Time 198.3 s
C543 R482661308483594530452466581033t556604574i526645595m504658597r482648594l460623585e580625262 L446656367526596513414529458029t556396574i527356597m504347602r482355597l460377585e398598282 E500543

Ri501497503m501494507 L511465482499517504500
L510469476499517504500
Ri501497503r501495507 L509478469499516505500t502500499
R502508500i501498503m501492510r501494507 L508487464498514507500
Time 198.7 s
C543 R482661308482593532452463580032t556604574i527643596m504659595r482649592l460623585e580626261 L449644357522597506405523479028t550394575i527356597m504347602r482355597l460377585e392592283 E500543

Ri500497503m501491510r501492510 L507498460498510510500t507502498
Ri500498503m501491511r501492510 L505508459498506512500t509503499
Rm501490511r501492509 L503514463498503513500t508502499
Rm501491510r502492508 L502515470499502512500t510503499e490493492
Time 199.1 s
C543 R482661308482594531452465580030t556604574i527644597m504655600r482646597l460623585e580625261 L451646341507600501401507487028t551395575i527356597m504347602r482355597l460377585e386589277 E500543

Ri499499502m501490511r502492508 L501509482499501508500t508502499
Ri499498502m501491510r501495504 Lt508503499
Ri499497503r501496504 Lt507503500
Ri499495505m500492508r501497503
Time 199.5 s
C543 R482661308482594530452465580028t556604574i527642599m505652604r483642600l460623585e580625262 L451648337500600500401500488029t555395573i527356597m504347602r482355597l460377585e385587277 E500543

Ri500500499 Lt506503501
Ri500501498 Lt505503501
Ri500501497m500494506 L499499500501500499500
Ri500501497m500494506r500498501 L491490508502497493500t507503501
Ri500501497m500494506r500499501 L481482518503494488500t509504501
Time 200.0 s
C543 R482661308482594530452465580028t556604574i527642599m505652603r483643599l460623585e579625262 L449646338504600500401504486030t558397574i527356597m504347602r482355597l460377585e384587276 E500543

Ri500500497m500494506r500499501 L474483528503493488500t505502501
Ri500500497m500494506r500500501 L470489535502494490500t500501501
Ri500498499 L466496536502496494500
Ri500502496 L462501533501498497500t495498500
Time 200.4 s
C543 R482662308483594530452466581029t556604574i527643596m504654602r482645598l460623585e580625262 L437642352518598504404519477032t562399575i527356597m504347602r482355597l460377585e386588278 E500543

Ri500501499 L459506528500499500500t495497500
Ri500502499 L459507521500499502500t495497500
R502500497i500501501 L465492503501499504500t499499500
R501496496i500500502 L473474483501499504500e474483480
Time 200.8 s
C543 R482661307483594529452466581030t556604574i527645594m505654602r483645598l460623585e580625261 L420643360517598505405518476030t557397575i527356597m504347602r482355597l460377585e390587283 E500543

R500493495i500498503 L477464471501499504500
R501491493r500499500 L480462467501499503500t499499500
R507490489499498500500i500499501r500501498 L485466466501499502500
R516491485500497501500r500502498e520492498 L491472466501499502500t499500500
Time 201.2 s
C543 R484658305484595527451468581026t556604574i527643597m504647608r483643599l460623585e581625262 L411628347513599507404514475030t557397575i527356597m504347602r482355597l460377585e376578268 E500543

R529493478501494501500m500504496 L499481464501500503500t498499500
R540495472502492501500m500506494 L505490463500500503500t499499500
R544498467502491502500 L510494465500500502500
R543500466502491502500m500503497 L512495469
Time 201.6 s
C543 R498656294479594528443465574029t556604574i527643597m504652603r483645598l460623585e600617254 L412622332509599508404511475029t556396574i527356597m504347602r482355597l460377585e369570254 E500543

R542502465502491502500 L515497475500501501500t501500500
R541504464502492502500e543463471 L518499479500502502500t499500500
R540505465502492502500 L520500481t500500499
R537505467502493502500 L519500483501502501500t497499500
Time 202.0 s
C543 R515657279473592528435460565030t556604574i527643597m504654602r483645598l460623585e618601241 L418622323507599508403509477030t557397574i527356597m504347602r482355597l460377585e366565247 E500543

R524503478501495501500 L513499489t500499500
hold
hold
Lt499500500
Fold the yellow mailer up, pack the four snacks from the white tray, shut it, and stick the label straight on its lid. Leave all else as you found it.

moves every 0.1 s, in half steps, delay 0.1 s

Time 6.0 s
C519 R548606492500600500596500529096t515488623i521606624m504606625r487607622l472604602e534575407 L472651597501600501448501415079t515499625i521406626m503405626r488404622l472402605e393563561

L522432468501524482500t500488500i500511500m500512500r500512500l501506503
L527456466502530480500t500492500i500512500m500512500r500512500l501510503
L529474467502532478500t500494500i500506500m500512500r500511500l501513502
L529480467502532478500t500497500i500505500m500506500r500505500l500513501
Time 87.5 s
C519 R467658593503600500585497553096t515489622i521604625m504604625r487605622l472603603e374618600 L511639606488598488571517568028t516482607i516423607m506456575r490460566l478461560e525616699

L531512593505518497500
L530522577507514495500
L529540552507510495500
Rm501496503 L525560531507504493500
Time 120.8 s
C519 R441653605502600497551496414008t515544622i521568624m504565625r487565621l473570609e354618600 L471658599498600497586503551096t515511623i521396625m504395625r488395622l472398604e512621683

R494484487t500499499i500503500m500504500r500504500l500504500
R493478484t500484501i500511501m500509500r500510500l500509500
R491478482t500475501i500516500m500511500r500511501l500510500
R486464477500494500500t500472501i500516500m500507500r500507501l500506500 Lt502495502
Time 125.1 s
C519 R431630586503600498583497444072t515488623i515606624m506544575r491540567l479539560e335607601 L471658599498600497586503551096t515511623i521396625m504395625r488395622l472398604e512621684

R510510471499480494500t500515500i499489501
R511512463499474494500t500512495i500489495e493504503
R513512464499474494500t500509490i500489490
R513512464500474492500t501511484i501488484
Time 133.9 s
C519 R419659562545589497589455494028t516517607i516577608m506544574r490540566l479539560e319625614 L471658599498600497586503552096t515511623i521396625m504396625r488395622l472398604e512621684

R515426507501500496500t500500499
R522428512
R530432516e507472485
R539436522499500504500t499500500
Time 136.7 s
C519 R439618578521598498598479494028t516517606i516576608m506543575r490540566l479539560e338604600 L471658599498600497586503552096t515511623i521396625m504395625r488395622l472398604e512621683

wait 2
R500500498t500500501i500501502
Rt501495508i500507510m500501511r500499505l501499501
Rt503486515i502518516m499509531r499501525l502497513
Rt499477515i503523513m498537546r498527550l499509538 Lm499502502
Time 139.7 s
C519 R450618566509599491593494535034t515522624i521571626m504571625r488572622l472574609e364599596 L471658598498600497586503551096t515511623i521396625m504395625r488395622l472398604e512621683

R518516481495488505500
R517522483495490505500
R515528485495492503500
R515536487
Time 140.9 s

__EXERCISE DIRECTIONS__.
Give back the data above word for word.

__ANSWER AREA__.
Time 198.3 s
C543 R482661308483594530452466581033t556604574i526645595m504658597r482648594l460623585e580625262 L446656367526596513414529458029t556396574i527356597m504347602r482355597l460377585e398598282 E500543

Ri501497503m501494507 L511465482499517504500
L510469476499517504500
Ri501497503r501495507 L509478469499516505500t502500499
R502508500i501498503m501492510r501494507 L508487464498514507500
Time 198.7 s
C543 R482661308482593532452463580032t556604574i527643596m504659595r482649592l460623585e580626261 L449644357522597506405523479028t550394575i527356597m504347602r482355597l460377585e392592283 E500543

Ri500497503m501491510r501492510 L507498460498510510500t507502498
Ri500498503m501491511r501492510 L505508459498506512500t509503499
Rm501490511r501492509 L503514463498503513500t508502499
Rm501491510r502492508 L502515470499502512500t510503499e490493492
Time 199.1 s
C543 R482661308482594531452465580030t556604574i527644597m504655600r482646597l460623585e580625261 L451646341507600501401507487028t551395575i527356597m504347602r482355597l460377585e386589277 E500543

Ri499499502m501490511r502492508 L501509482499501508500t508502499
Ri499498502m501491510r501495504 Lt508503499
Ri499497503r501496504 Lt507503500
Ri499495505m500492508r501497503
Time 199.5 s
C543 R482661308482594530452465580028t556604574i527642599m505652604r483642600l460623585e580625262 L451648337500600500401500488029t555395573i527356597m504347602r482355597l460377585e385587277 E500543

Ri500500499 Lt506503501
Ri500501498 Lt505503501
Ri500501497m500494506 L499499500501500499500
Ri500501497m500494506r500498501 L491490508502497493500t507503501
Ri500501497m500494506r500499501 L481482518503494488500t509504501
Time 200.0 s
C543 R482661308482594530452465580028t556604574i527642599m505652603r483643599l460623585e579625262 L449646338504600500401504486030t558397574i527356597m504347602r482355597l460377585e384587276 E500543

Ri500500497m500494506r500499501 L474483528503493488500t505502501
Ri500500497m500494506r500500501 L470489535502494490500t500501501
Ri500498499 L466496536502496494500
Ri500502496 L462501533501498497500t495498500
Time 200.4 s
C543 R482662308483594530452466581029t556604574i527643596m504654602r482645598l460623585e580625262 L437642352518598504404519477032t562399575i527356597m504347602r482355597l460377585e386588278 E500543

Ri500501499 L459506528500499500500t495497500
Ri500502499 L459507521500499502500t495497500
R502500497i500501501 L465492503501499504500t499499500
R501496496i500500502 L473474483501499504500e474483480
Time 200.8 s
C543 R482661307483594529452466581030t556604574i527645594m505654602r483645598l460623585e580625261 L420643360517598505405518476030t557397575i527356597m504347602r482355597l460377585e390587283 E500543

R500493495i500498503 L477464471501499504500
R501491493r500499500 L480462467501499503500t499499500
R507490489499498500500i500499501r500501498 L485466466501499502500
R516491485500497501500r500502498e520492498 L491472466501499502500t499500500
Time 201.2 s
C543 R484658305484595527451468581026t556604574i527643597m504647608r483643599l460623585e581625262 L411628347513599507404514475030t557397575i527356597m504347602r482355597l460377585e376578268 E500543

R529493478501494501500m500504496 L499481464501500503500t498499500
R540495472502492501500m500506494 L505490463500500503500t499499500
R544498467502491502500 L510494465500500502500
R543500466502491502500m500503497 L512495469
Time 201.6 s
C543 R498656294479594528443465574029t556604574i527643597m504652603r483645598l460623585e600617254 L412622332509599508404511475029t556396574i527356597m504347602r482355597l460377585e369570254 E500543

R542502465502491502500 L515497475500501501500t501500500
R541504464502492502500e543463471 L518499479500502502500t499500500
R540505465502492502500 L520500481t500500499
R537505467502493502500 L519500483501502501500t497499500
Time 202.0 s
C543 R515657279473592528435460565030t556604574i527643597m504654602r483645598l460623585e618601241 L418622323507599508403509477030t557397574i527356597m504347602r482355597l460377585e366565247 E500543

R524503478501495501500 L513499489t500499500
hold
hold
Lt499500500
Fold the yellow mailer up, pack the four snacks from the white tray, shut it, and stick the label straight on its lid. Leave all else as you found it.

moves every 0.1 s, in half steps, delay 0.1 s

Time 6.0 s
C519 R548606492500600500596500529096t515488623i521606624m504606625r487607622l472604602e534575407 L472651597501600501448501415079t515499625i521406626m503405626r488404622l472402605e393563561

L522432468501524482500t500488500i500511500m500512500r500512500l501506503
L527456466502530480500t500492500i500512500m500512500r500512500l501510503
L529474467502532478500t500494500i500506500m500512500r500511500l501513502
L529480467502532478500t500497500i500505500m500506500r500505500l500513501
Time 87.5 s
C519 R467658593503600500585497553096t515489622i521604625m504604625r487605622l472603603e374618600 L511639606488598488571517568028t516482607i516423607m506456575r490460566l478461560e525616699

L531512593505518497500
L530522577507514495500
L529540552507510495500
Rm501496503 L525560531507504493500
Time 120.8 s
C519 R441653605502600497551496414008t515544622i521568624m504565625r487565621l473570609e354618600 L471658599498600497586503551096t515511623i521396625m504395625r488395622l472398604e512621683

R494484487t500499499i500503500m500504500r500504500l500504500
R493478484t500484501i500511501m500509500r500510500l500509500
R491478482t500475501i500516500m500511500r500511501l500510500
R486464477500494500500t500472501i500516500m500507500r500507501l500506500 Lt502495502
Time 125.1 s
C519 R431630586503600498583497444072t515488623i515606624m506544575r491540567l479539560e335607601 L471658599498600497586503551096t515511623i521396625m504395625r488395622l472398604e512621684

R510510471499480494500t500515500i499489501
R511512463499474494500t500512495i500489495e493504503
R513512464499474494500t500509490i500489490
R513512464500474492500t501511484i501488484
Time 133.9 s
C519 R419659562545589497589455494028t516517607i516577608m506544574r490540566l479539560e319625614 L471658599498600497586503552096t515511623i521396625m504396625r488395622l472398604e512621684

R515426507501500496500t500500499
R522428512
R530432516e507472485
R539436522499500504500t499500500
Time 136.7 s
C519 R439618578521598498598479494028t516517606i516576608m506543575r490540566l479539560e338604600 L471658599498600497586503552096t515511623i521396625m504395625r488395622l472398604e512621683

wait 2
R500500498t500500501i500501502
Rt501495508i500507510m500501511r500499505l501499501
Rt503486515i502518516m499509531r499501525l502497513
Rt499477515i503523513m498537546r498527550l499509538 Lm499502502
Time 139.7 s
C519 R450618566509599491593494535034t515522624i521571626m504571625r488572622l472574609e364599596 L471658598498600497586503551096t515511623i521396625m504395625r488395622l472398604e512621683

R518516481495488505500
R517522483495490505500
R515528485495492503500
R515536487
Time 140.9 s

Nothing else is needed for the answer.